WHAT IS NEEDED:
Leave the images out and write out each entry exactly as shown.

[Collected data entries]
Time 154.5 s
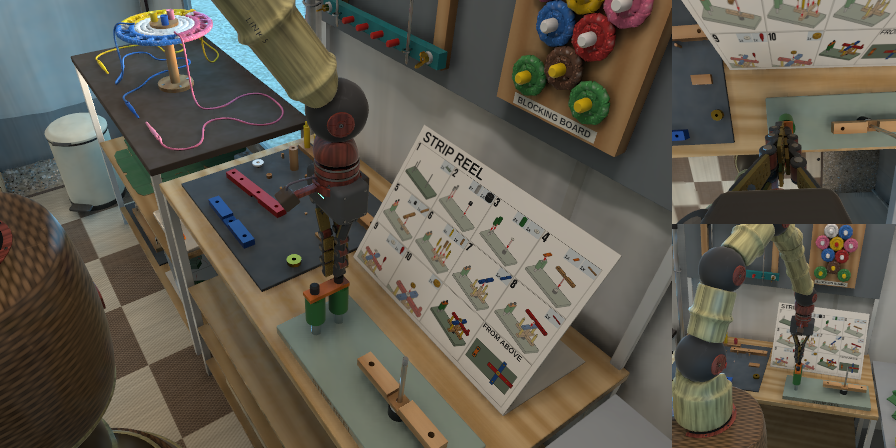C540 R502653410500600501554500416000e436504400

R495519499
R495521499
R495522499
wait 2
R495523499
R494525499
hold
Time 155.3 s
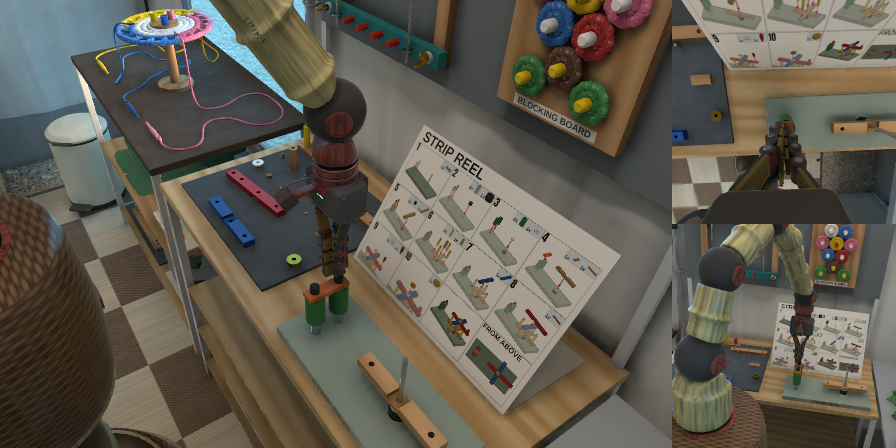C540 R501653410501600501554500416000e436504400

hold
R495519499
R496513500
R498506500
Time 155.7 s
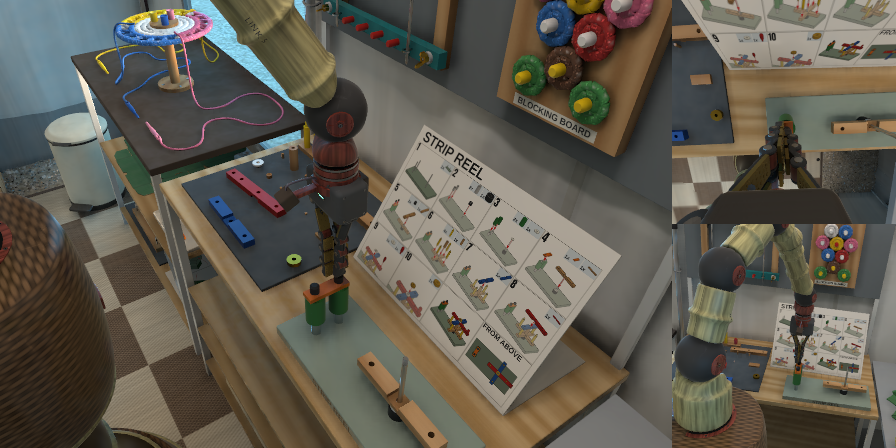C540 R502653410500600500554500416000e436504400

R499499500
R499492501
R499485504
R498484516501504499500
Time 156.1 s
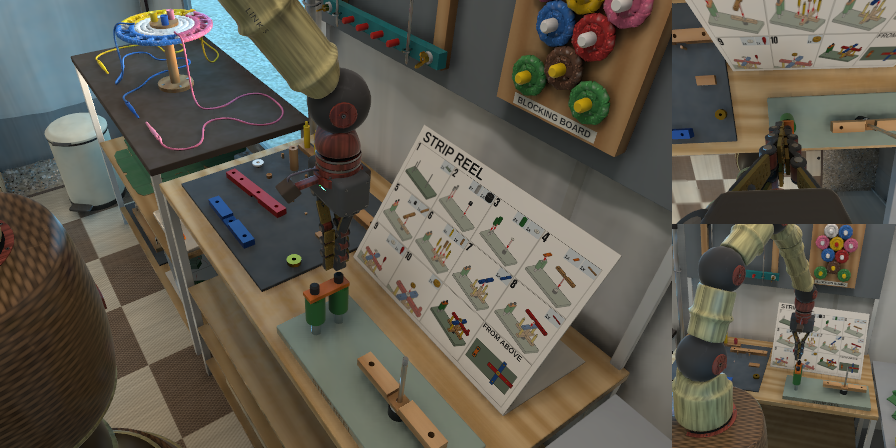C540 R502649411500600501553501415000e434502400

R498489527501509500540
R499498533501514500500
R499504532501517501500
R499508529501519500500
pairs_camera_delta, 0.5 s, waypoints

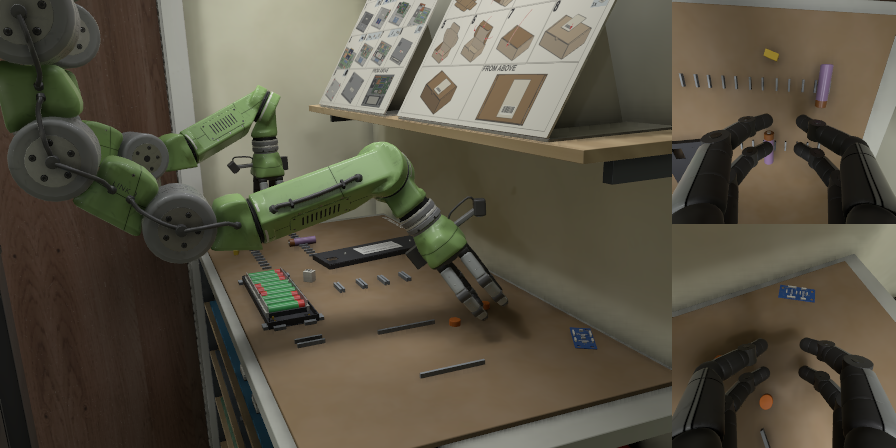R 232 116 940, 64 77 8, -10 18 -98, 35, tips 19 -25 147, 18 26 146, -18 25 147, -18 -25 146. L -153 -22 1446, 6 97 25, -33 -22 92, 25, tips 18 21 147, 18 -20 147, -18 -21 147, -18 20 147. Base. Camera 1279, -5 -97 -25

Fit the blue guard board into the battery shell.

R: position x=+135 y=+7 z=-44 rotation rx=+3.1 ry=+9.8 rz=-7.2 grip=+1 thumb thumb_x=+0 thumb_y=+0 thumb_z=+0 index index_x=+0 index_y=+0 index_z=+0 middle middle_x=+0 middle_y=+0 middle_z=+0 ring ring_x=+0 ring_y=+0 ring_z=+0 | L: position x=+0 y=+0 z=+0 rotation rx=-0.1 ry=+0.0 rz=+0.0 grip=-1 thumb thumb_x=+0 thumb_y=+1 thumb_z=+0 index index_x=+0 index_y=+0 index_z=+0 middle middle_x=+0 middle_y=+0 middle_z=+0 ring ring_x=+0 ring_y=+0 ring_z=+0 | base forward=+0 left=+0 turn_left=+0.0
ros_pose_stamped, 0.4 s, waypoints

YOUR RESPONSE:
Time 154.5 s
C540 R502653410500600501554500416000e436504400

R495519499
R495521499
R495522499
wait 2
R495523499
R494525499
hold
Time 155.3 s
C540 R501653410501600501554500416000e436504400

hold
R495519499
R496513500
R498506500
Time 155.7 s
C540 R502653410500600500554500416000e436504400

R499499500
R499492501
R499485504
R498484516501504499500
Time 156.1 s
C540 R502649411500600501553501415000e434502400

R498489527501509500540
R499498533501514500500
R499504532501517501500
R499508529501519500500
pairs_camera_delta, 0.5 s, waypoints

R 232 116 940, 64 77 8, -10 18 -98, 35, tips 19 -25 147, 18 26 146, -18 25 147, -18 -25 146. L -153 -22 1446, 6 97 25, -33 -22 92, 25, tips 18 21 147, 18 -20 147, -18 -21 147, -18 20 147. Base. Camera 1279, -5 -97 -25

Fit the blue guard board into the battery shell.

R: position x=+135 y=+7 z=-44 rotation rx=+3.1 ry=+9.8 rz=-7.2 grip=+1 thumb thumb_x=+0 thumb_y=+0 thumb_z=+0 index index_x=+0 index_y=+0 index_z=+0 middle middle_x=+0 middle_y=+0 middle_z=+0 ring ring_x=+0 ring_y=+0 ring_z=+0 | L: position x=+0 y=+0 z=+0 rotation rx=-0.1 ry=+0.0 rz=+0.0 grip=-1 thumb thumb_x=+0 thumb_y=+1 thumb_z=+0 index index_x=+0 index_y=+0 index_z=+0 middle middle_x=+0 middle_y=+0 middle_z=+0 ring ring_x=+0 ring_y=+0 ring_z=+0 | base forward=+0 left=+0 turn_left=+0.0
ros_pose_stamped, 0.4 s, waypoints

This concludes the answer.